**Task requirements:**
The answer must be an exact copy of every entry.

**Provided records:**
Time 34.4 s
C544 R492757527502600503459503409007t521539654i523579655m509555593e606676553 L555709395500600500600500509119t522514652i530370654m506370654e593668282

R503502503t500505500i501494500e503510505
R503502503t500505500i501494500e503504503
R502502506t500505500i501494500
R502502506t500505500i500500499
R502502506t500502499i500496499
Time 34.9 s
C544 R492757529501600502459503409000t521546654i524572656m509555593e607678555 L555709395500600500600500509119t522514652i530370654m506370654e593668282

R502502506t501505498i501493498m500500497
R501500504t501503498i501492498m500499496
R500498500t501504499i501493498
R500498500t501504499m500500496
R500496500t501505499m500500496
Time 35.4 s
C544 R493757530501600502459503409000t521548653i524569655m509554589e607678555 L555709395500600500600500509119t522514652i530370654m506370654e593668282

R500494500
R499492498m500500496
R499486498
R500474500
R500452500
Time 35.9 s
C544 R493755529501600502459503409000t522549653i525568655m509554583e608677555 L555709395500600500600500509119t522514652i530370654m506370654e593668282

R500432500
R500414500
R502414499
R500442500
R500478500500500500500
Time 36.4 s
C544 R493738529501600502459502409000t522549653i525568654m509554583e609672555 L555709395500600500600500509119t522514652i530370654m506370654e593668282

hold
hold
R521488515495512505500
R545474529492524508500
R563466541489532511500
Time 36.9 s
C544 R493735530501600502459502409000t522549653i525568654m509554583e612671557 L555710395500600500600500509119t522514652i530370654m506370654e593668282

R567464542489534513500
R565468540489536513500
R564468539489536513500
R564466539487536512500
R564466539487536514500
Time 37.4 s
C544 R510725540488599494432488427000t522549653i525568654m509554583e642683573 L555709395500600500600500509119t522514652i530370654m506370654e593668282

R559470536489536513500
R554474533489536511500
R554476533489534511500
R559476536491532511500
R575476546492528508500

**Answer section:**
Time 34.4 s
C544 R492757527502600503459503409007t521539654i523579655m509555593e606676553 L555709395500600500600500509119t522514652i530370654m506370654e593668282

R503502503t500505500i501494500e503510505
R503502503t500505500i501494500e503504503
R502502506t500505500i501494500
R502502506t500505500i500500499
R502502506t500502499i500496499
Time 34.9 s
C544 R492757529501600502459503409000t521546654i524572656m509555593e607678555 L555709395500600500600500509119t522514652i530370654m506370654e593668282

R502502506t501505498i501493498m500500497
R501500504t501503498i501492498m500499496
R500498500t501504499i501493498
R500498500t501504499m500500496
R500496500t501505499m500500496
Time 35.4 s
C544 R493757530501600502459503409000t521548653i524569655m509554589e607678555 L555709395500600500600500509119t522514652i530370654m506370654e593668282

R500494500
R499492498m500500496
R499486498
R500474500
R500452500
Time 35.9 s
C544 R493755529501600502459503409000t522549653i525568655m509554583e608677555 L555709395500600500600500509119t522514652i530370654m506370654e593668282

R500432500
R500414500
R502414499
R500442500
R500478500500500500500
Time 36.4 s
C544 R493738529501600502459502409000t522549653i525568654m509554583e609672555 L555709395500600500600500509119t522514652i530370654m506370654e593668282

hold
hold
R521488515495512505500
R545474529492524508500
R563466541489532511500
Time 36.9 s
C544 R493735530501600502459502409000t522549653i525568654m509554583e612671557 L555710395500600500600500509119t522514652i530370654m506370654e593668282

R567464542489534513500
R565468540489536513500
R564468539489536513500
R564466539487536512500
R564466539487536514500
Time 37.4 s
C544 R510725540488599494432488427000t522549653i525568654m509554583e642683573 L555709395500600500600500509119t522514652i530370654m506370654e593668282

R559470536489536513500
R554474533489536511500
R554476533489534511500
R559476536491532511500
R575476546492528508500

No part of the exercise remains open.